Now I'm grown, my parents have long been divorced, and my mother is no longer living.
And I am no longer grossly underweight.
I've struggled with being overweight since the birth of my first child. Looking back on my postpartum body of 15 years ago, I realize that I was perfectly healthy. But being anything over 100 pounds, to me, was unacceptable. Instead of getting involved in a healthy lifestyle, I began to fast and binge. Now, after five children and fifteen years, my body is showing the consequences of my choices. There isn't a day that goes by that I don't worry about my health, my energy, but, most of all, my appearance. I can't help but think that my unhealthy body image comes greatly from my father's careless comments. Now that he lives with me, I hear them on a daily basis. He has never directed them towards me.
Until today.
This morning, an Amish neighbor called on the phone for me to discuss the details of the ride she needed for this evening. My dad answered the phone. There was a brief exchange that went something like this:
"Hello? Oh, hi Laura! Yeah! You want Denice? Boy, is she ever! Ha ha! Don't tell her I said that! Boy, would she give me heck!" My dad handed me the phone, laughing. I knew he had ridiculed me. He often makes fun of me for my child-rearing, my decision-making, my housekeeping...whatever he can find to jab at me. I took the phone and spoke to my neighbor, but I was instead distracted by my dad's voice as he bragged to my husband, Bohemian, about his juvenile comment:
"Ha! Laura asked if Denice was 'round! Ha! I told her, 'Boy, is she ever!' Laura said, 'Don't you tell her you said that!' Ha! Ha ha!"

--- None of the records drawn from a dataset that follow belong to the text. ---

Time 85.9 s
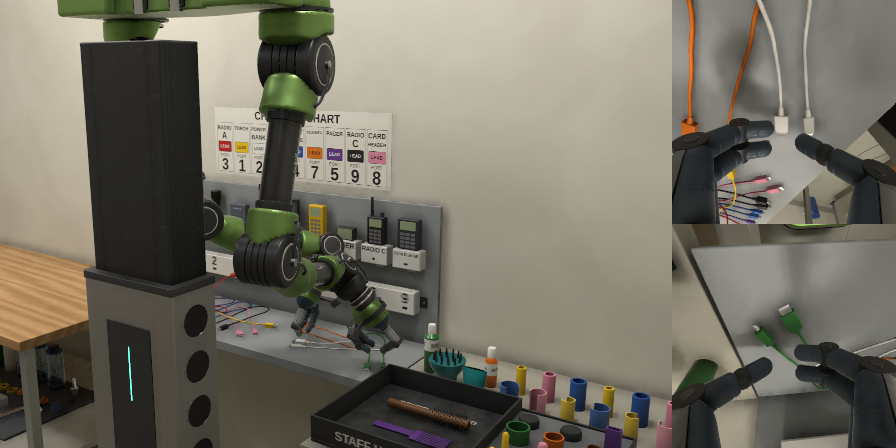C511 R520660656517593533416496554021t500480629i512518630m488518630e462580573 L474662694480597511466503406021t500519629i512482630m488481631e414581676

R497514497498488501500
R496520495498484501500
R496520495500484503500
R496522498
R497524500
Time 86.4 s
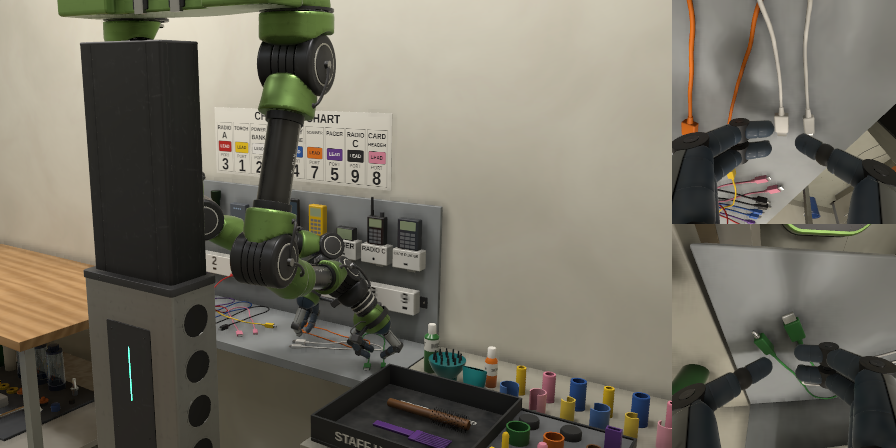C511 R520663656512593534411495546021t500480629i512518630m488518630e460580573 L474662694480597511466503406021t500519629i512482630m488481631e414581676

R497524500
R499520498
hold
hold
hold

I was crushed. I could feel my limbs sag under the weight of his icy words.
The amazing thing about ice storms is that it really doesn't matter how strong are the roots of the tree. It doesn't matter how much nourishment and rain it received through the spring, or how much sun and warmth it received through the summer, or how much mulch and protection it received through the fall. When the weight of an ice storm comes, the tree simply can't stand the stress. One by one, the branches bend, crack and fall. I even saw several that were completely uprooted, literally torn from the ground as if by a tornado.
My husband compliments me on a daily basis. He tells me that I'm beautiful. No, I'm not, I retort. He tells me that he loves me. Why? I challenge. He tells me that he finds me desirable, sexy, attractive. Yeah, right, I scoff. He showers his nourishment, his sunshine, his protection on me. And yet, it's the ice storm that my father brings that keeps coming to my mind every time I look at myself in the mirror. It's the chill and the sleet and the burden of that ice that weighs down my branches. I can't accept compliments. I can't believe that a man would love me. I reject my husband's compliments and his unconditional love, because I'm so certain that I'm not worthy of it. Intimacy, for me, is a constant struggle.
Fathers, don't kid yourselves. Don't underestimate the role you play in your daughter's growth. Every word you speak, whether to your daughters, your wives, or even about the people around you, soak directly into your growing child's roots. You have so much power in your words! You have the power to grow a strong, sturdy oak with a firm foundation and a beautiful crown, flourishing under a canopy of love and encouragement. Or you can produce or a deeply burdened, sagging, broken form whose roots simply can't bear the weight of winter, no matter how much others nourish and protect it.
I beg you, fathers. I beg you to reject the temptation to tear down your family with mockery and hurtful jesting and to instead choose wisdom and encouragement. Your children will flourish with your love. Your actions will matter for eternity.
And your family tree will thank you.